Day 1713 and Breaks and Ends

It’s hard not see every day as more of a beak with the past even as so much remains the same. No wonder the French have that handy slogan about “plus ça change” as systems remain even with violence. They really know how to balance being disgruntled with the past.

I was suggesting La Haine to someone earlier this week as the French movie that made an impression on Gen X and elder millennials who paid attention to Francophone culture. It’s hard not to think current problems are similar tensions recycled for a whole new era. Atmospheric, vulgar and dangerous are the keywords.

The Hate or La Haine by Matthieu Kassovitz

The addiction economy repackaged the same old things that kept our attention economy running. And they will keep running it till it is so refined and so well packaged you won’t even remember that Starship Troopers was meant as a satire of fascism.

We repeat so much. The Churn as the Expanse called it.

Amos: This boss I used to work for in Baltimore, he called it the Churn. When the rules of the game change.
Kenzo: What game?
Amos: The only game. Survival. When the jungle tears itself down and builds itself into something new. The Expanse

Survival breaks out into the only game all the time and we are always running a Red Queens race. So try not to get too distracted. Ween yourself off of anything that you’ve not got any reason to hold dear. Change to meet what you can so long as you can still see yourself.

Categories
Biohacking Chronic Disease Emotional Work

Day 1708 and Calendaring Pareto Optimal Care on a Worsening Trajectory of Biometrics

I like to manage my days with buffers around my routines and obligations. I find tight schedules to be tiring and unhelpful as I manage my energy, pain, and workload. A packed calendar raises my cortisol.

I believe I am easily stressed by shouldering too much, but I also fear I am on a downward health trajectory which will require more time, energy and effort. I am beginning to contemplate reworking my style of effort management as conditions on the ground change. Can I schedule my way out of a spiral down? What is my Pareto optimal plan here?

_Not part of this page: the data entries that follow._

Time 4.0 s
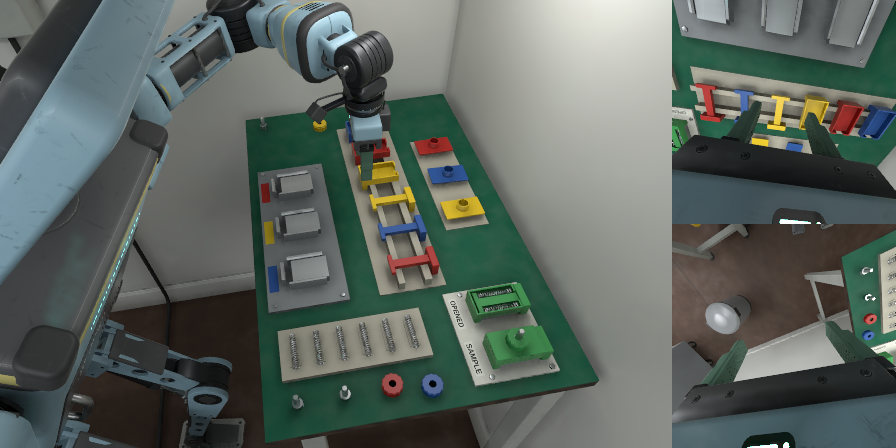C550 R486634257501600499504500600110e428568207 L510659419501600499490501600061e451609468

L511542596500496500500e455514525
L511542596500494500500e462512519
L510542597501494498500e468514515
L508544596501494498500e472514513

My 2025 has been significantly worse than my 2024 and an almost entirely different realm of issues than I faced prior to that. As I compare, 2022 and 2023 were entirely different worlds than my 2025. I thought I was pretty sick then but improving my inflammatory markers has nuked my HRV & stamina.

I’m back to the bleak bottom quartile biometrics I had when I was first diagnosed with my complex chronic inflammatory diseases case.

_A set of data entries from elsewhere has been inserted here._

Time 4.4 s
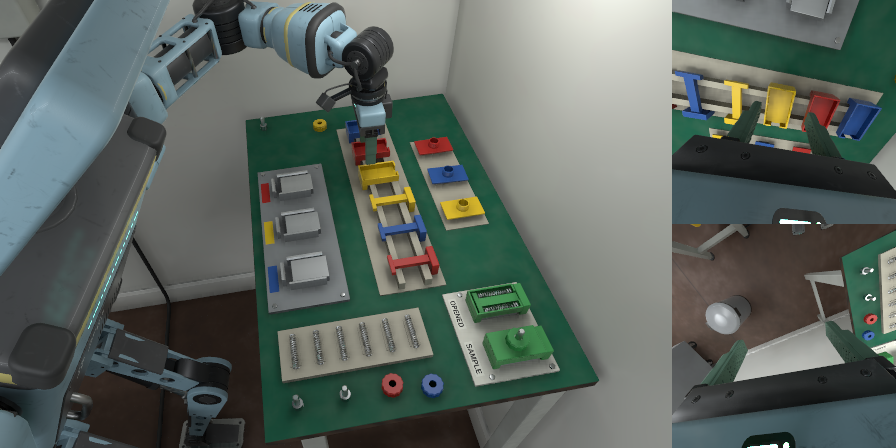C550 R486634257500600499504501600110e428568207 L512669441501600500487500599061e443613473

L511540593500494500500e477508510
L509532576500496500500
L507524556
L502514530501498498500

I fear I never recovered from my two Covid cases including the one which eventually turned into a brutal pneumonia.

The stress of a permanently lowered baseline of biometrics makes me feel despair even as I have new tools at my disposal to mitigate them.

Will my whole life be dedicated to the care and feeding of my broken body? Is that something I can live for instead of simply living with?

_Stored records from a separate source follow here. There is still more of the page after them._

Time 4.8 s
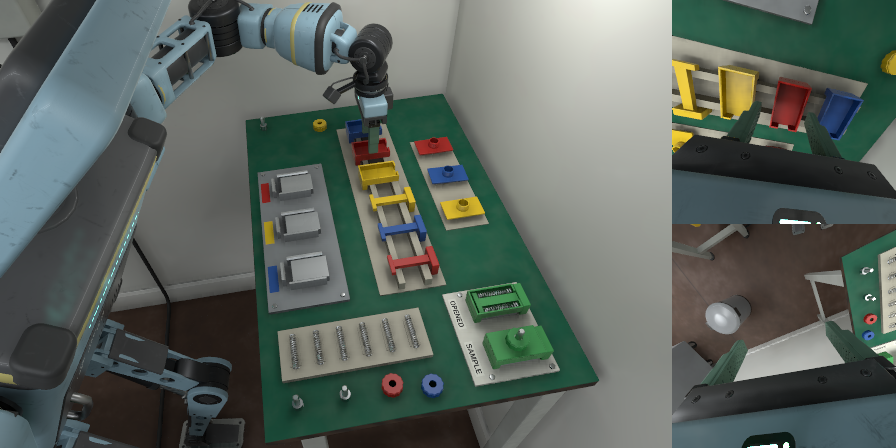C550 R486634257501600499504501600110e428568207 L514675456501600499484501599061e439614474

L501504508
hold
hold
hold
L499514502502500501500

I just don’t know how much effort will be put into managing this new baseline and what the effort to reward ratio looks.

Is there a Pareto principle I can apply to permanent disability which I can, and maybe even should, emotionally accept? Or do I soldier on hoping that my middle aged body may repair itself if I do absolutely everything right? And what am I doing all of that for?

It just seems as if no matter the time management, advanced medical care, constant research and daily effort I only get worse. I’ve been under a scalpel three times this year.

Each time I think I have found a new drug or treatment modality I am quickly slapped with second order side effects. And then those side effects have new side effects as I treat them.

It’s the pimp my ride recursion of biohacking, but instead of liking a thing and adding it to my car, I’m adding more and more mitigation measures to manage the results of the biohacking.

Pimp my biohacking

Now I have a new load of emotional stress and grief weighing on me as father died this weekend. I don’t even know what that process will look like, especially given the challenging modern family situation I have.

Any positive aspects of my year (passing the right to compute bill into law, progress in my startup portfolio) seems pale in contrast to emergency surgery, slow burdensome recovery and the arrival of mortality. I’m only at the halfway point of life (and a little bit past that for the year) and I feel done in completely.